In recent years also, more attention has been focused on the role of mitochondria in both therapy and therapy resistance of SCC. For example, proto-oncogene 1 (ROS1) is localized in SCC mitochondria, regulates mitochondrial phenotype and bioenergetics, and enhances the invasiveness of SCC [23]. Treatment of SCC via cisplatin increases mitochondrial fission 1 (FIS1) protein level, and such protein involved in mitochondrial fragmentation was used as a new target for improving the sensitivity of chemotherapy [24]. Interestingly, in mitochondria from SCC circular RNA – pumilio RNA binding family member 1 (PUM1) was found, which can inhibit pyroptosis (an inflammatory form of programmed cell death) and it is a novel target for therapeutic approaches in SCC [25].

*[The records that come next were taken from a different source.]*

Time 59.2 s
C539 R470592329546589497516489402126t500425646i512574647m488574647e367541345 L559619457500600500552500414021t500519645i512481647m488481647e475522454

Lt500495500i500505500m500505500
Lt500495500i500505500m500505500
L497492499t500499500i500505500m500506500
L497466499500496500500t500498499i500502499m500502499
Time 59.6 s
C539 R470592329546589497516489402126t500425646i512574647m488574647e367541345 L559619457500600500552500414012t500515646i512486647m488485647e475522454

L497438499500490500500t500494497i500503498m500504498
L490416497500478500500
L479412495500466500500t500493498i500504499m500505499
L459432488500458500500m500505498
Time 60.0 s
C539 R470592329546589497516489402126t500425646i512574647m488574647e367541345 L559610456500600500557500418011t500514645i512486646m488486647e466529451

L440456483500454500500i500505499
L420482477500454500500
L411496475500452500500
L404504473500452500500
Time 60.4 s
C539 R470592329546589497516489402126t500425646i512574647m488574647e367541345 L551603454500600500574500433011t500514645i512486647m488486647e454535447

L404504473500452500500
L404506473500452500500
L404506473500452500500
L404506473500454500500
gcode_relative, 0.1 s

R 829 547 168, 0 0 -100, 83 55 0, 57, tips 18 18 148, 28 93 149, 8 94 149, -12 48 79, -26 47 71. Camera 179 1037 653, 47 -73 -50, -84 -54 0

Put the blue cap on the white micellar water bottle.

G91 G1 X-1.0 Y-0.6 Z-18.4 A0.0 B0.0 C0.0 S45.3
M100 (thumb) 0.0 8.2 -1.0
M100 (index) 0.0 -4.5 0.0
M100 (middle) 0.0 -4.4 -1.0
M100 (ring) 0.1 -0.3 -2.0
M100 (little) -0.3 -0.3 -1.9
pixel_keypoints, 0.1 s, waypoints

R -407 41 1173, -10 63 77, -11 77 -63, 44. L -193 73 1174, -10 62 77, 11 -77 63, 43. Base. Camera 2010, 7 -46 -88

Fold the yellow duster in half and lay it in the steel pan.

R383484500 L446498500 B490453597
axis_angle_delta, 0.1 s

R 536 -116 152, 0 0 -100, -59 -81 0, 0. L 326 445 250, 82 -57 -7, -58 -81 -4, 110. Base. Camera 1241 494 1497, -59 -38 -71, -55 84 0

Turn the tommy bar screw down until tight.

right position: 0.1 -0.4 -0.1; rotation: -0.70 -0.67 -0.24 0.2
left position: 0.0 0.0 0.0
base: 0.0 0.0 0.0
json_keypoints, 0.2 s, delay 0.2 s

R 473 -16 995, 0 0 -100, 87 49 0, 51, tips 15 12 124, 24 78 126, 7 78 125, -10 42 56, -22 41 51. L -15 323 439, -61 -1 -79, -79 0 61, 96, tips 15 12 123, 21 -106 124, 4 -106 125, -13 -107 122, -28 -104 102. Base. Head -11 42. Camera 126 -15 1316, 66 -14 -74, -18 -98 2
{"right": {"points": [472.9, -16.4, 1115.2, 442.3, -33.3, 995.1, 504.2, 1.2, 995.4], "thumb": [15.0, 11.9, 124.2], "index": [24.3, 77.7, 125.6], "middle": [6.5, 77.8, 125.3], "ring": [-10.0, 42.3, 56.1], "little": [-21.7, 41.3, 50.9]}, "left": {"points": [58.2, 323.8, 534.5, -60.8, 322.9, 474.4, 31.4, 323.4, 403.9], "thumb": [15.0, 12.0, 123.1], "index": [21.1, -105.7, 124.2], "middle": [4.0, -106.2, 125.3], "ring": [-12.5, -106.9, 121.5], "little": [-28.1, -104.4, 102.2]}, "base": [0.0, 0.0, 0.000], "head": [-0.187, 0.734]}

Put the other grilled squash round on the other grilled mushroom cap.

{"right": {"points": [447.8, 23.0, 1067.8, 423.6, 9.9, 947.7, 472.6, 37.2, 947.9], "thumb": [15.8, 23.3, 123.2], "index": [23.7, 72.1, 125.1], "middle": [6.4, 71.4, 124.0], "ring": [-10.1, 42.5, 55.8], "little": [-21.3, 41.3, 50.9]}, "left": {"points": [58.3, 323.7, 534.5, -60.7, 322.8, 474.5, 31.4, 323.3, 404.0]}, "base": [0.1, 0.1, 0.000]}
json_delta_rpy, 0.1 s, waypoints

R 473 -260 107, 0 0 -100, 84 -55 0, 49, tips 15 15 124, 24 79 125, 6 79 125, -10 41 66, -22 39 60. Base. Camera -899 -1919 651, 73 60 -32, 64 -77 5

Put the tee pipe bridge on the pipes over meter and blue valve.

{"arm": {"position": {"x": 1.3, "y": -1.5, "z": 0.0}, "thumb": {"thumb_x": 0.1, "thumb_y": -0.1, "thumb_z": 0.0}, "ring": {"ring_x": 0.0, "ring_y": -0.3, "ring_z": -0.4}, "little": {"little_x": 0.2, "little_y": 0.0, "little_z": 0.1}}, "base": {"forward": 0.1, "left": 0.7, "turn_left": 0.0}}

There is a strong link between vitamin D and mitochondria. First of all, in the inner mitochondrial membrane, there are heme-containing enzymes involved in the metabolism of vitamin D3 belonging to the cytochrome P450 family, including CYP27A1, CYP27B1, CYP24A1, and CYP11A1. Furthermore, steroid receptors, including VDR, besides their classic localizations: in the nucleus and cytoplasm, were also found in the mitochondria of human platelets [26], megakaryocytes [27], keratinocytes [28], and fibroblasts [29]. Interestingly, mitochondrial localization of VDR seems to be a common feature of proliferating cancer cell lines, rather than the fully differentiated counterparts [30], and such distribution seems to be ligand-independent. VDR has no obvious N-terminal mitochondrial import sequence thus, it was suggested that the receptor is not transported through translocase of the outer and inner mitochondrial membrane (TOM/TIM translocase), but rather through permeability transition pore (PTP) dependent pathway [28]. The potential role of mitochondrial localization of VDR is still under debate. Further, in silico analysis points to other 1,25(OH)2D3 genomic effects via interaction with VDR receptor presented in the displacement loop (D-loop) of the mitochondrial genome [31,32]. Interestingly, our recent study on purified mitochondria, derived from human astrocytoma cells (U-87 MG), has shown, that 1,25(OH)2D3 directly modulates the conductivity of the mitochondrial large-conductance calcium-regulated channel, providing a new interesting field to explore [33].

In this work, the effect of the active form of 1,25(OH)2D3 and the role of the VDR/RXRA receptor complex on the morphology and bioenergetics of mitochondria in squamous cell carcinoma (cell line A431) in comparison to immortalized HaCaT keratinocytes was investigated for the first time.